In additional aspects, the paired process parameter is a nozzle temperature of the heated nozzle.

In further aspects, the processor control system further includes executable code to: compare the process value to an ideal value to determine a deviation, wherein the plurality of chunks define a geometry of a 3D printed object, the process value is an average velocity of the print head and the ideal value is an ideal velocity of the print head.

In additional aspects, the paired process parameter is a feed motor power supplied to the feed motor.

In further aspects, the plurality of chunks is defined by a number of segments and the process value is a proximity metric defined by a displacement from an origin per the number of segments.

In further aspects, the system further comprises a fan and the paired process parameter is a fan power supplied to the fan.

In further aspects, the paired process parameter is a velocity of the print head.

BRIEF DESCRIPTION OF DRAWINGS

The drawings described herein are for illustration purposes only and are not intended to limit the scope of the present disclosure in any way.

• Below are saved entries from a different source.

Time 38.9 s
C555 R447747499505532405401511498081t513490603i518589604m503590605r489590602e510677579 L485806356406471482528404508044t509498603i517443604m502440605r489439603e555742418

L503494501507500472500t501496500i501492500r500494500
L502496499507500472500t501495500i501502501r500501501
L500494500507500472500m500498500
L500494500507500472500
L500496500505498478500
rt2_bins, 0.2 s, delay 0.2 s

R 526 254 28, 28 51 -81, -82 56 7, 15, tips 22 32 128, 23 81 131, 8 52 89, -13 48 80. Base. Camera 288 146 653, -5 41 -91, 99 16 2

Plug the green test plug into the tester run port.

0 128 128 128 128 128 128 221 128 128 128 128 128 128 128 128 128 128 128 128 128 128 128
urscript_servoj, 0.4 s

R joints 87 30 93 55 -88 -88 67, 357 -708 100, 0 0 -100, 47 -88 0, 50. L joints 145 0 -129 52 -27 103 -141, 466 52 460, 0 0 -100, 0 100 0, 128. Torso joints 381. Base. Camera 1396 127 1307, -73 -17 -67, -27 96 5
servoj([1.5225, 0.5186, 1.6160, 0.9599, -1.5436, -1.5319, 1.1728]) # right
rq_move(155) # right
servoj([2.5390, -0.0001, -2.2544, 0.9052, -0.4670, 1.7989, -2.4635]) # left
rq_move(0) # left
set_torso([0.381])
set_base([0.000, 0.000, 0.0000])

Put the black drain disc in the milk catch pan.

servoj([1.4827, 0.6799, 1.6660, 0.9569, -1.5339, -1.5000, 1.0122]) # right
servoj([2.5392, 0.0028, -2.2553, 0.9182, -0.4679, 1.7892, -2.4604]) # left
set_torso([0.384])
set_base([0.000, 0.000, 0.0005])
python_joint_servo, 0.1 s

FIG. 1 illustrates an embodiment of a 3D printer including a print head carried by an x-y carriage, according to an exemplary embodiment of the present disclosure;

FIG. 2 illustrates an embodiment of a print head, a print platform, a cooling fan and a 3d printed object on the print platform, according to an exemplary embodiment;

FIG. 3 illustrates a system for printing a 3D object, including a 3D printer and a processor control unit for optimizing the executable code for the 3D printer, according to an exemplary embodiment;

FIG. 4 illustrates a process for optimizing the executable code for printing a 3D object;

FIG. 5 illustrates a layer of a 3D printed object, according to an exemplary embodiment.

DETAILED DESCRIPTION

The present disclosure relates to a process of optimizing three-dimensional (3D) printing parameters and a system for 3D printing. The process and system take into account localized conditions chunked either by, e.g., time or distance, for adjusting the computer numerical control code used to control the printer while printing the 3D object.

As noted above, 3D printers utilize a set of instructions, typically in the form of a computer numerical control programming language, to direct the movements of a print head when depositing filament on the print platform. The computer numerical control code often used include g-code, however, other numerical control codes may alternatively be used. The print instructions, in the form of executable code, may be manually programed into computer aided machining (CAM) software or derived from a computer aided design (CAD) file into computer aided machining (CAM) software. In aspects, the processes are coded or embodied by one or more of a number of programming languages including, but not limited to, at least one of the following: C #, C++, Python and Java.

FIGS. 1 through 3 illustrate an aspect of a system 100 for printing 3D objects. The system 100 includes a 3D printer 101. The 3D printer 101 includes a print head 102 carried by an x-y carriage 104. The print head 102 includes a heated nozzle 106 and a feed motor 108. The system 100 further includes a fan 110 for cooling the heated nozzle 106 and printed 3D object 112. A print platform 114 is further provided upon which the 3D object 112 is printed. The print platform 114 is moveable in the z-direction relative to the print heat 102 to accommodate layers of extruded filament as the 3D object 112 is printed.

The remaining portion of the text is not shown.